My husband has said many times that the song “Rescue” by Eve 6 reminds him of the beginning of our relationship. This song contains the line “Like Jessica Rabbit, she collects bad habits, gets her drinks for free,” which compels me to ask what Jessica Rabbit and I could possibly have in common, other than a taste for somewhat goofy men. My husband just rolls his eyes and tells me I’m taking the song too literally, which is, of course, true. It’s that same tendency towards the literal that makes me ask, “What do they mean, Jessica Rabbit collects bad habits?”

Think about it. Jessica is established in pop culture as a woman whose reputation precedes her, but what has she ever done to warrant that reputation? In the course of the movie, the only morally questionable thing she does is pose for patty cake pictures, and we soon learn that she was blackmailed into that. She truly loves her husband, and remains fiercely loyal to him (she does hit him on the head with a frying pan at one point, but it’s for his protection).

Jessica’s signature line is “I’m not bad, I’m just drawn that way.” It’s my opinion that the line is less of a joke than an honest statement. Her sad tone of voice makes it clear that she’s resigned herself to the hard truth that female sexuality is seen as mainstream society as “bad.” What she’s referring to, specifically, is Eddie Valiant’s assumption that she must be a slut. From the moment Eddie lays eyes on her, he assumes that she’s guilty of adultery, that a woman like her couldn’t possibly be satisfied by Roger Rabbit. He figures the marriage must be a joke to her, like it is to everyone else. But Eddie is wrong. As soon as they meet face to face, Jessica makes it clear that she loves her husband. It was out of concern for his career that she allowed herself to be blackmailed, and now that Roger’s being accused of murder, she’ll do anything to clear his name.

Ultimately, Jessica Rabbit is just one more woman being pigeonholed and stereotyped due to her appearance. Her problem is exacerbated by the fact that she is the product of someone’s drawing, giving her even less control over her appearance than the average woman. Given the fact that she wears the rather impractical evening gown throughout the entire film, I have to wonder if she’s even able to change clothes. If nothing else, it can’t be easy to find toon clothing to fit her measurements.

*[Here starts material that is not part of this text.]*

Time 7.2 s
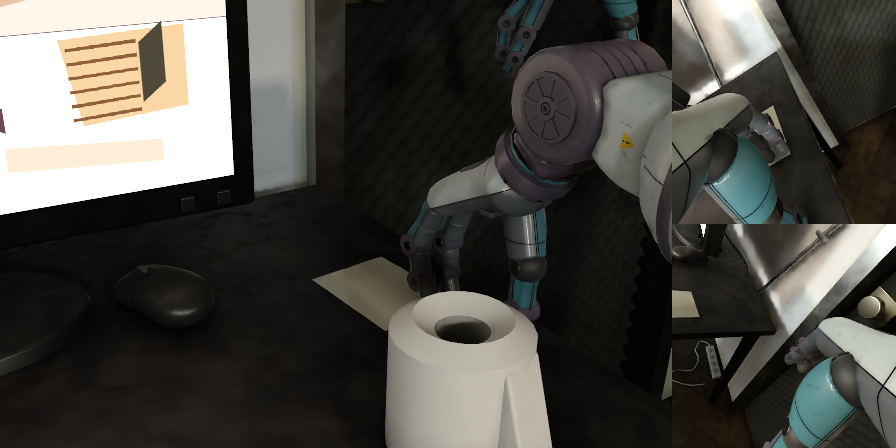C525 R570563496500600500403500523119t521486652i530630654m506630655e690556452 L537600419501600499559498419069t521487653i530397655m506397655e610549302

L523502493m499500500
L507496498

The husband and wife pair share little screen time, bringing dramatic effect to the final scenes, where Jessica showers her husband with kisses and compliments. They walk into the sunset together, and Jessica promises to bake Roger a carrot cake when they get home, fully rounding out her role as the perfect wife. Hope is restored among all the men in the audience, that one day the perfect woman will love them because they make her laugh.

Oddly, Kathleen Turner was uncredited for her role as the voice of Jessica Rabbit. The credits name the voice of each character who made a cameo appearance, each of the weasel henchmen, and each human bit part, but no credit appears for Jessica. Somehow, this oddity adds to her overall effect: perhaps Jessica Rabbit was never a cartoon character in a movie at all, but a force of nature, finding her own way onto the screen by sheer willpower. A woman will, after all, go to great lengths for the man she loves.